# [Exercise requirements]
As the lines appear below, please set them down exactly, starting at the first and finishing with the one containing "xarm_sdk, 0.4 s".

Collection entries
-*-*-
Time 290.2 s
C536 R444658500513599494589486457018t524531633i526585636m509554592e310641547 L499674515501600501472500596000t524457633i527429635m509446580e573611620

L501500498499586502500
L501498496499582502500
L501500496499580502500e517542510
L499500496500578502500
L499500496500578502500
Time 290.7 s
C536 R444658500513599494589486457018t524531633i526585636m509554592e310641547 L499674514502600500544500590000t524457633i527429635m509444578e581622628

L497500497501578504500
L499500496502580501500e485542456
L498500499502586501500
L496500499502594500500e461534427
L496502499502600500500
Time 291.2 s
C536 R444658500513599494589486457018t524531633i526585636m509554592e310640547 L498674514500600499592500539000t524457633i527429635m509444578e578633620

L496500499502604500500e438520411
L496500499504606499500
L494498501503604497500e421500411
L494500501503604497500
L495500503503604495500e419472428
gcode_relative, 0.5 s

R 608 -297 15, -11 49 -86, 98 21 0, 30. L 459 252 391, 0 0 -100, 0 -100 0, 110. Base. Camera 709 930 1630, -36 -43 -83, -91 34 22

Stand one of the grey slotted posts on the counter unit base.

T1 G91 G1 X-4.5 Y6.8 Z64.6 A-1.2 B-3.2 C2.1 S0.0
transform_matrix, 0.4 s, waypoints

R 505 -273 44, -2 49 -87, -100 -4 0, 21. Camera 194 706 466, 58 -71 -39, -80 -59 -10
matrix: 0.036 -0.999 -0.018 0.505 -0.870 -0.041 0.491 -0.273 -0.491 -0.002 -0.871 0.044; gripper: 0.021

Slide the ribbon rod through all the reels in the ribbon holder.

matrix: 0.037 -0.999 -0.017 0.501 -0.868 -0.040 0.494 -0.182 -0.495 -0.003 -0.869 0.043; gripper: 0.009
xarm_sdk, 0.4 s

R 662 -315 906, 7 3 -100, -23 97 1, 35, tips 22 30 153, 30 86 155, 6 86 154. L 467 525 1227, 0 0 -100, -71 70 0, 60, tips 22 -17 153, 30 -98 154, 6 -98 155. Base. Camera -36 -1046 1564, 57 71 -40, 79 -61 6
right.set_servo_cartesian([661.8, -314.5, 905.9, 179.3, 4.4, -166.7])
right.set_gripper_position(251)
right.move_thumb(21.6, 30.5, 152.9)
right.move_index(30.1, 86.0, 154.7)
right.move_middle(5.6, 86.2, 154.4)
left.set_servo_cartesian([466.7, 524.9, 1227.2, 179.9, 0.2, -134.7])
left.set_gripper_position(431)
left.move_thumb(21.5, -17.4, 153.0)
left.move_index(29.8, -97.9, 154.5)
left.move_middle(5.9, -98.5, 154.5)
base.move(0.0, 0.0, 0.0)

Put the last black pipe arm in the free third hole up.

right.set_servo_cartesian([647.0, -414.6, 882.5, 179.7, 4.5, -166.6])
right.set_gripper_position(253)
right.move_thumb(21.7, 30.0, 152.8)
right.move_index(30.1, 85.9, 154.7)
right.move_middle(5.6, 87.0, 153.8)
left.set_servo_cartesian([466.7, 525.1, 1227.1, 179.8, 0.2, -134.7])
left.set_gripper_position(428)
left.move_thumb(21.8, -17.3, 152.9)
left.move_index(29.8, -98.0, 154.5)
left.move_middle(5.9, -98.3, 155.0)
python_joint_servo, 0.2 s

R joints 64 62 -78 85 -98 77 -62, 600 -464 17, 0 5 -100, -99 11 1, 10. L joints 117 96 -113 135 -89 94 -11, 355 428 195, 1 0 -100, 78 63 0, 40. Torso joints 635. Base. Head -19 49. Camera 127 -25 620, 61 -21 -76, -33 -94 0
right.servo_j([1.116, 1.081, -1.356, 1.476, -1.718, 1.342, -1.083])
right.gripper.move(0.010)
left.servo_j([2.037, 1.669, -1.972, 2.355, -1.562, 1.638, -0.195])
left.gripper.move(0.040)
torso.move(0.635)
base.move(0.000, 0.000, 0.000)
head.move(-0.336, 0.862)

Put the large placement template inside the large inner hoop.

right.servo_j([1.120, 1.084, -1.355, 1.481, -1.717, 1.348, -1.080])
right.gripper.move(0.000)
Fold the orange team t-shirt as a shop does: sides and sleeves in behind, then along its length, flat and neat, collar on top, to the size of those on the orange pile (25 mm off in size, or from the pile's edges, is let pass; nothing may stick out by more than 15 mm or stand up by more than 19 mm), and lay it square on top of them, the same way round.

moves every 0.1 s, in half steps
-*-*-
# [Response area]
Time 290.2 s
C536 R444658500513599494589486457018t524531633i526585636m509554592e310641547 L499674515501600501472500596000t524457633i527429635m509446580e573611620

L501500498499586502500
L501498496499582502500
L501500496499580502500e517542510
L499500496500578502500
L499500496500578502500
Time 290.7 s
C536 R444658500513599494589486457018t524531633i526585636m509554592e310641547 L499674514502600500544500590000t524457633i527429635m509444578e581622628

L497500497501578504500
L499500496502580501500e485542456
L498500499502586501500
L496500499502594500500e461534427
L496502499502600500500
Time 291.2 s
C536 R444658500513599494589486457018t524531633i526585636m509554592e310640547 L498674514500600499592500539000t524457633i527429635m509444578e578633620

L496500499502604500500e438520411
L496500499504606499500
L494498501503604497500e421500411
L494500501503604497500
L495500503503604495500e419472428
gcode_relative, 0.5 s

R 608 -297 15, -11 49 -86, 98 21 0, 30. L 459 252 391, 0 0 -100, 0 -100 0, 110. Base. Camera 709 930 1630, -36 -43 -83, -91 34 22

Stand one of the grey slotted posts on the counter unit base.

T1 G91 G1 X-4.5 Y6.8 Z64.6 A-1.2 B-3.2 C2.1 S0.0
transform_matrix, 0.4 s, waypoints

R 505 -273 44, -2 49 -87, -100 -4 0, 21. Camera 194 706 466, 58 -71 -39, -80 -59 -10
matrix: 0.036 -0.999 -0.018 0.505 -0.870 -0.041 0.491 -0.273 -0.491 -0.002 -0.871 0.044; gripper: 0.021

Slide the ribbon rod through all the reels in the ribbon holder.

matrix: 0.037 -0.999 -0.017 0.501 -0.868 -0.040 0.494 -0.182 -0.495 -0.003 -0.869 0.043; gripper: 0.009
xarm_sdk, 0.4 s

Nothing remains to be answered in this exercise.